Is it any wonder that parental rights laws are finally gaining traction in state legislatures around the nation? In Tennessee, for example, SB 2749/HB 2936 declares, “A public employee, other than law enforcement personnel, shall not encourage or coerce a child to withhold information from the child’s parent. A public employee shall not withhold from a child’s parent information that is relevant to the physical, emotional, or mental health of the child.”
For parents without options such as charter schools, homeschooling, or private schools, eternal vigilance is the price of “free education.” Fortunately, there are now more resources available to assist them in advocating for their rights as parents and for the best interests of their children. The Promise to America’s Parents by Alliance Defending Freedom is one such effort.
Parental rights are pre-political, written in the laws of nature and nature’s God, and protected by our Constitution. Our nation’s children are not “all our children” as President Joe Biden claimed. As the U.S. Supreme Court has recognized, children are not “mere creature[s] of the state.” Mothers and fathers deserve cooperation from schools to feed young minds with knowledge and wisdom, not political ideology and harmful theories of sexuality and gender. G.K. Chesterton observed, “Education is simply the soul of a society as it passes from one generation to another.” When that soul is in distress, it is up to parents to provide the remedy, but how can they do that if schools are keeping them in the dark?

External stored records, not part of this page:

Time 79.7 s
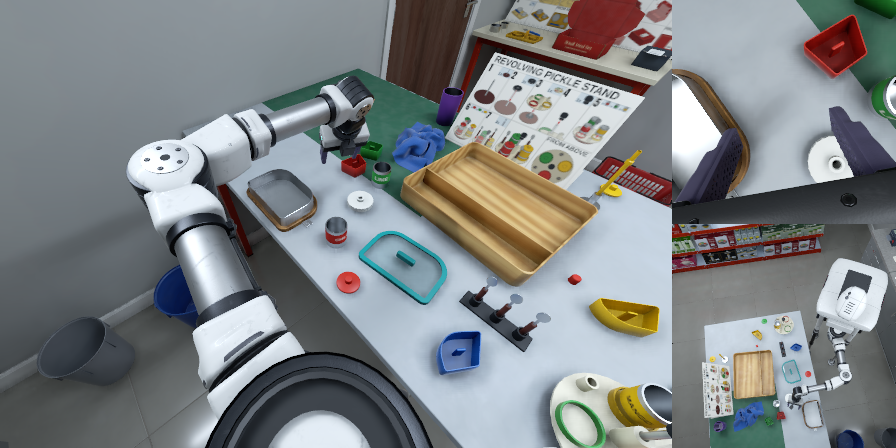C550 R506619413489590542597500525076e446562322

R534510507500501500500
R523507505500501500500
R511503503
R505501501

Our schools should prioritize academic achievement and leave the parenting to parents. But too often in recent years, the once-sacred trust between parents and schools has been violated. It will take work in the form of parental rights legislation and even litigation to restore a proper relationship between families and government-run school systems. Until the school boards, teachers’ unions, and bureaucratic administrators get an unmistakable reminder of who is in charge of child development in this nation, parents should adopt President Ronald Reagan’s strategy: “Trust but verify.”